Kurze Zeit nach Anciras Wüstenreise beantragte der Konzern die Genehmigung, Timna wieder in Betrieb nehmen zu können. Anfang dieses Jahres wurde die Betriebserlaubnis gewährt. Heute ist die »Operation Timna« in vollem Gang. Ihre Durch‐
führung obliegt den vom mexikanischen Mutterhaus gegründeten Tochterfirmen AHMSA Steel Israel und Arava Mines.
Einfach ist das grandiose Projekt nicht. Im ersten Stadium wurde eine Million Kubikmeter Grundwasser, das in den letzten zwei Jahrzehnten in die Minen eingedrungen ist, abgepumpt. Noch vor Wintereinbruch soll die Instandsetzung der Schächte und Tunnel beginnen. Allerdings will AHMSA auch nach neuen Vorkommen suchen. Parallel dazu wird eine Kupfergewinnungsanlage, die Affinerie, gebaut. Spätestens Mitte 2009 läuft die reguläre Kupferproduktion an. Nach Erreichen der vollen Betriebskapazität wird die Affinerie 40.000 Tonnen reines Kupfer auf den Markt werfen.

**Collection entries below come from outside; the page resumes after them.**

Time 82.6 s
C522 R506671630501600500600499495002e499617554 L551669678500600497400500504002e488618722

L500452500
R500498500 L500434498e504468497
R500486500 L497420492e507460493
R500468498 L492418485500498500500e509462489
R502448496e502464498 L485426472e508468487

Kosten des Investitionsprojekts: umgerechnet 140 Millionen Euro. Damit ist Timna eines der größeren Wirtschaftsprojekte in Israels Geschichte. Da kommt im benachbarten Eilat Hochstimmung auf. »Die Mexikaner stellen neue Mitarbeiter ein«, freute sich das Lokalblatt »Erew, Erew« (zu deutsch: Abend für Abend«). Im Kreisrat werden bereits die Segnungen des Vorhabens für Eilat und dessen kleinere Nachbarorte kalkuliert. Bereits im vergangenen Jahr entsandte die südisraelische Kreisverwaltung eine Delegation nach Mexiko, um die zukünftigen neuen Nachbarn besser kennenzulernen.

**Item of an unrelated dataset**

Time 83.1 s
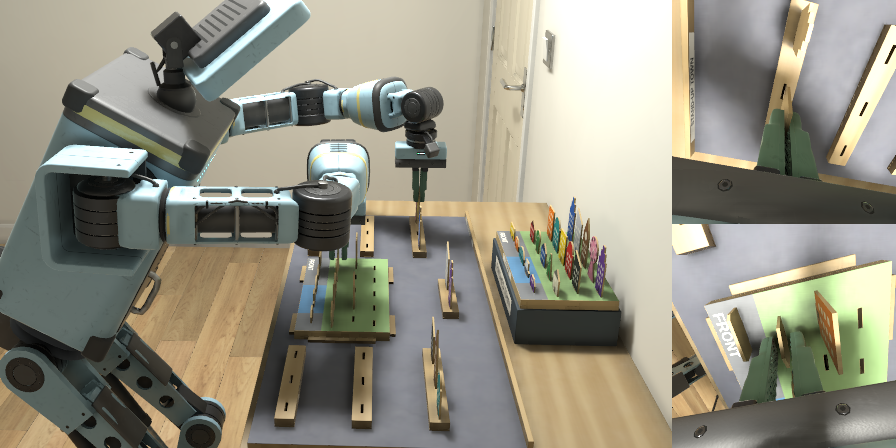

Mit der Inbetriebnahme der Timna‐Minen schließt sich aber nicht nur ein dreitausend Jahre alter, sondern auch ein viel kürzerer Geschichtskreis. Die Direktorin von AHMSA Steel Israel, Carla Garcia Granados, ist nämlich die Nichte des guatemaltekischen Diplomaten Jorge Garcia Granados, der bei Israels Geburt eine wichtige Rolle gespielt hat. Im Jahre 1947 diente Onkel Jorge als Guatemalas Botschafter bei den Vereinten Nationen und setzte sich aktiv für die Gründung eines jüdischen Staates ein. Bei der UN‐Abstimmung über die Teilung Palästinas am 29. November 1947 gab er eine der Ja‐Stimmen ab, die Israels Gründung möglich gemacht haben. Später diente er auch als der Botschafter seines Landes im jüdischen Staat.